Not to mention that in the banking sector, for example, access to an electronic payment requires two-factor authentication as of 31 December 2020, as stipulated by the Payment Systems Directive (PSD2, EU Directive 2015/2366) through multiple verifications:
- “Something you know’, something only the customer knows (password, PIN, etc.)
- ‘Something you have’, something only the customer has (smartphone, bank token, etc.)
- ‘Something you are’, something that uniquely identifies the customer (facial recognition, fingerprint, etc.).
Take a third example: the use of cryptography: NIS 2 states the importance of adopting“policies and procedures relating to the use of cryptography and, where appropriate, encryption“, is this new? Again, one could cite Circular 2/2017, which for over five years has provided Rule 8.24:“Standards for the effective use of cryptography, including cryptographic key management, shall be defined and implemented.”

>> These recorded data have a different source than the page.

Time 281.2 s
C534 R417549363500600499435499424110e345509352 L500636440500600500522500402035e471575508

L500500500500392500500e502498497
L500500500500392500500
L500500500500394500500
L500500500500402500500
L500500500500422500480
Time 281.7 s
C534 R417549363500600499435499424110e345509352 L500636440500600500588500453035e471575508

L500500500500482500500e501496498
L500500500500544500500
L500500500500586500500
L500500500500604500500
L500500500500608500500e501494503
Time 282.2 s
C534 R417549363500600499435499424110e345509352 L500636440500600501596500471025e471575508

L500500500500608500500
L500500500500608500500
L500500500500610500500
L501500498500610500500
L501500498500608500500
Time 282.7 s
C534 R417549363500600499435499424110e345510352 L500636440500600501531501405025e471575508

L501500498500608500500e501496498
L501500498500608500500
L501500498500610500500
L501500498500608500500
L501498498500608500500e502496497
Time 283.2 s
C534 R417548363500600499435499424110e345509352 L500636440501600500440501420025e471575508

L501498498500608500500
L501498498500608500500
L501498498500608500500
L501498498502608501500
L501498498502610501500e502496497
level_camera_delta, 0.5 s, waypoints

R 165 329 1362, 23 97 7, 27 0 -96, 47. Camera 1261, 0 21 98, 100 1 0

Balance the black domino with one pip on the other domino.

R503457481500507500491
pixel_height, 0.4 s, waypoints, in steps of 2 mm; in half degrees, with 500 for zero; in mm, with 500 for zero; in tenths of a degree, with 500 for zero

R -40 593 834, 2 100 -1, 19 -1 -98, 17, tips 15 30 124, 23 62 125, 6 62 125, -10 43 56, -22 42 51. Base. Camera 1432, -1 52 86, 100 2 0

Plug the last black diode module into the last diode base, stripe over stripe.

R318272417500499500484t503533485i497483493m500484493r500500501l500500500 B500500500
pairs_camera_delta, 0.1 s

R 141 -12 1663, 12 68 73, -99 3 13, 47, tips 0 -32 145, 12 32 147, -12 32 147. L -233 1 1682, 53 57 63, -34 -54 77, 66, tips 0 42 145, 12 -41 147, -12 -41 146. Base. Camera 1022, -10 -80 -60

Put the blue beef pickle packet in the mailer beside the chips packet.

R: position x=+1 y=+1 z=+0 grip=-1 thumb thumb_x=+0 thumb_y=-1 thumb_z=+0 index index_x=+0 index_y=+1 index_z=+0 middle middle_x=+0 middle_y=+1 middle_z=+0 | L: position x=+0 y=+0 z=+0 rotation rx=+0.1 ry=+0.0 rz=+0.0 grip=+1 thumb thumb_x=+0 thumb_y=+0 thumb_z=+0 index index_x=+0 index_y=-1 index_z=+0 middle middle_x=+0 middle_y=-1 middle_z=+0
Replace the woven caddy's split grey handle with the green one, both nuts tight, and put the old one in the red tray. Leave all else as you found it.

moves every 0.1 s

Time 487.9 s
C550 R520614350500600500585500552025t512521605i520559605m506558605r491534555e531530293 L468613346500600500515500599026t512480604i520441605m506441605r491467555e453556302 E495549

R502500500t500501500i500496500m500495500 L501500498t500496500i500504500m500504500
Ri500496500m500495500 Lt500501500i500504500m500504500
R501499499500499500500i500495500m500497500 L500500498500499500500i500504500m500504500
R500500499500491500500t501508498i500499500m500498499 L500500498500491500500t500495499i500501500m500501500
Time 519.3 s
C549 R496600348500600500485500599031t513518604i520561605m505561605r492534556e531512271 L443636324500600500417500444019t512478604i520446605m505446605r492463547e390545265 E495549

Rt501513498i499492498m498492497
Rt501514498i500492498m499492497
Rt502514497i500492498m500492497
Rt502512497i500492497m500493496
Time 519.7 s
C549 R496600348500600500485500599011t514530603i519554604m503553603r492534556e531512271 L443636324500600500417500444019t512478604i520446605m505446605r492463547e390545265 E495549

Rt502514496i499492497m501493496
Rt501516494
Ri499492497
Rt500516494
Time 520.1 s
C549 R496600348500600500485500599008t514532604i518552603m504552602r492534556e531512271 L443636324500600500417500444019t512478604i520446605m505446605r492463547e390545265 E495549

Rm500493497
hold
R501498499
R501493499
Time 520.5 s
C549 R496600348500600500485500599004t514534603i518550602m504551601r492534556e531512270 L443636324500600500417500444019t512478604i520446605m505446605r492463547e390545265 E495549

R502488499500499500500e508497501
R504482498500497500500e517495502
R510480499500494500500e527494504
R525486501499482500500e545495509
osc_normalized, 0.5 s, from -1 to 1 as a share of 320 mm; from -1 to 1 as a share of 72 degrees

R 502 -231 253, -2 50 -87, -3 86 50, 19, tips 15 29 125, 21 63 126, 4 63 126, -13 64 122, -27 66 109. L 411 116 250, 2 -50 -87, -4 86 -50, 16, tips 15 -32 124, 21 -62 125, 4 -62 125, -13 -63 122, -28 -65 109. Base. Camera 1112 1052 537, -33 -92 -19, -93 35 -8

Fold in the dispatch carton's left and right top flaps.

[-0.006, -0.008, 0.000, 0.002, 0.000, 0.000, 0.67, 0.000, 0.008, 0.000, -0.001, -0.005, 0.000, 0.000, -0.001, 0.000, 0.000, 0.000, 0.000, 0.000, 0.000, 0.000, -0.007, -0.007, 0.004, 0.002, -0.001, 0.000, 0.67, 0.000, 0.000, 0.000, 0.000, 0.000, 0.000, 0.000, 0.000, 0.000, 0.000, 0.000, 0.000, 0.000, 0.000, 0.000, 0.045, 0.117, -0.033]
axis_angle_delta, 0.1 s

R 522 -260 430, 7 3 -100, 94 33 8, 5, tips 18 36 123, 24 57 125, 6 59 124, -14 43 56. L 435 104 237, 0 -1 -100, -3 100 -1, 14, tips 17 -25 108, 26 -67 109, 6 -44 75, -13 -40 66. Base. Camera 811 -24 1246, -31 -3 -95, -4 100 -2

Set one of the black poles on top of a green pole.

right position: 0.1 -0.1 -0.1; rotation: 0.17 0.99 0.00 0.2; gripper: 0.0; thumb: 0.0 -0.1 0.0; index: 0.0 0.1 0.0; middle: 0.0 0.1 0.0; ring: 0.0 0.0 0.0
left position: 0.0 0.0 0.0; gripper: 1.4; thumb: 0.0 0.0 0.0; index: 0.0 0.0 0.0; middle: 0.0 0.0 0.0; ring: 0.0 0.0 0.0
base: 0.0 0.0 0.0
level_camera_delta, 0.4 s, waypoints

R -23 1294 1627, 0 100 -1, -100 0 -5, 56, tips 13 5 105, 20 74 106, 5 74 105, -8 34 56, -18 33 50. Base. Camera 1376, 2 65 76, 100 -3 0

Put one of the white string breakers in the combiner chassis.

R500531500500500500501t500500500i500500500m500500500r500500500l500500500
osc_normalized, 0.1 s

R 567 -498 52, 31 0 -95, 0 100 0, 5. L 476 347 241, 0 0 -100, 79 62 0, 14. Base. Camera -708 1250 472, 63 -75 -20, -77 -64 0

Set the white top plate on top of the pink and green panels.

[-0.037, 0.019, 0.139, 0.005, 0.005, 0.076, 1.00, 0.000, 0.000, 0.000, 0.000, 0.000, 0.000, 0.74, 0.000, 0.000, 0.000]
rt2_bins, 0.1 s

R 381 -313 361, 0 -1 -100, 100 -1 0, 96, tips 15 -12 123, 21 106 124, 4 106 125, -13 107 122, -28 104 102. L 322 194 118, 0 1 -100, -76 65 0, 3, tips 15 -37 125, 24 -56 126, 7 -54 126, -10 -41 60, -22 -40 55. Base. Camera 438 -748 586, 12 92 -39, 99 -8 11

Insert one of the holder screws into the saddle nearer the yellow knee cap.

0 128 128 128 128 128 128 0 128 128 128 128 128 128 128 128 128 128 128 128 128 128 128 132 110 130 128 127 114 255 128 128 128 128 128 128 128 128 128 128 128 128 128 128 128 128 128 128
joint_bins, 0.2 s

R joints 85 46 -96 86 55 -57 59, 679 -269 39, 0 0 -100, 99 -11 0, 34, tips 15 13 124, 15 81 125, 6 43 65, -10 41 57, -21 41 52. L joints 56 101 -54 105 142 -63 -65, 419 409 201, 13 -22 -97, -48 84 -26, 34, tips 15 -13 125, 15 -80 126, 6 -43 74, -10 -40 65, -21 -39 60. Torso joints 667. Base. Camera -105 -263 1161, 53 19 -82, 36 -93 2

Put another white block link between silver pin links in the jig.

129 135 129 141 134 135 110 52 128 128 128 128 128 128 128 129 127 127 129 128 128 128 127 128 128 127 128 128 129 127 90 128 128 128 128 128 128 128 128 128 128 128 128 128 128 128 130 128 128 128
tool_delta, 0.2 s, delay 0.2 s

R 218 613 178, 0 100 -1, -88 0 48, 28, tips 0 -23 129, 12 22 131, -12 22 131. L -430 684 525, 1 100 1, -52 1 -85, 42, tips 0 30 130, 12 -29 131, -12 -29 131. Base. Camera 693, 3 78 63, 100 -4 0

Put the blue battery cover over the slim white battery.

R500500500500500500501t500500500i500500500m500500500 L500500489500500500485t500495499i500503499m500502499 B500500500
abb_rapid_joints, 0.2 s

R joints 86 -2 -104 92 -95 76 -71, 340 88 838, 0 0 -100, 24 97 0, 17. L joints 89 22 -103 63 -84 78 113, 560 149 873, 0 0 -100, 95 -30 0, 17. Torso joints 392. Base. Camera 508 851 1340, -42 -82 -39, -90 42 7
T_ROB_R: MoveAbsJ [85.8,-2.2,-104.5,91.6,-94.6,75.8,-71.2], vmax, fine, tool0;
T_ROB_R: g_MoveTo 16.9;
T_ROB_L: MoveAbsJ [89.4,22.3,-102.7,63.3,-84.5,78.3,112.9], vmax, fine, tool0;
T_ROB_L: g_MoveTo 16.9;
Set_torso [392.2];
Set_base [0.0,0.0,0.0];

Take a fourth example regarding supply chain security. NIS 2 was considered by many to be groundbreaking for addressing this issue, ignoring the fact that ISO 27001 has for years included control 5.19:“Processes and procedures shall be defined and implemented to manage the information security risks associated with the use of the supplier’s products or services.”
Does it make sense to regulate in this way?
Is this the freshness, the novelty that is needed and offered to us by NIS 2? It is worth asking ourselves this question, especially when we have a regulatory framework on which various types of regulations already insist, for example the text of the GDPR for the personal data processing part, Circular 2/2017 for public administration. In short, NIS 2, which is a European directive, in many ways overlaps with what is already in place, and it is therefore reasonable to assume that there is a surplus of regulations with numerous overlaps.
It is good to repeat a concept: the problem is not just the ‘regulatory production’ but the lack of compliance. Those involved in cybersecurity are well aware of the poor measures that have followed the GDPR and the state of many public and private technological infrastructures, which are far from being compliant with any of the aforementioned standards. The ‘bogeyman’ of penalties, which fuelled intentions to come into compliance back in 2016, is now a memory that hardly anyone believes in anymore. Eight years have passed and we have data centres losing data without any control, difficulties in restoring, inability to administer data, we often read public communications from entities claiming not to know what data was lost as a result of a data breach. None of this is solved by adding one regulation, yet another, to the landscape of existing ones.
Conclusions
NIS 2 is an important text but does not add much to the existing scenario, especially for those who have invested in IT security seriously and competently over the years. Companies that have taken standards such as ISO 27001 seriously have long since reached levels that NIS 2 barely scratches the surface. The risk is that this Directive runs the risk of becoming yet another ‘regulatory product’ of little use to those who have for years abandoned the state of management of their information systems, neglecting maintenance and modernisation mechanisms that should not be optional, but compulsory and fundamental above all for the proper protection of data.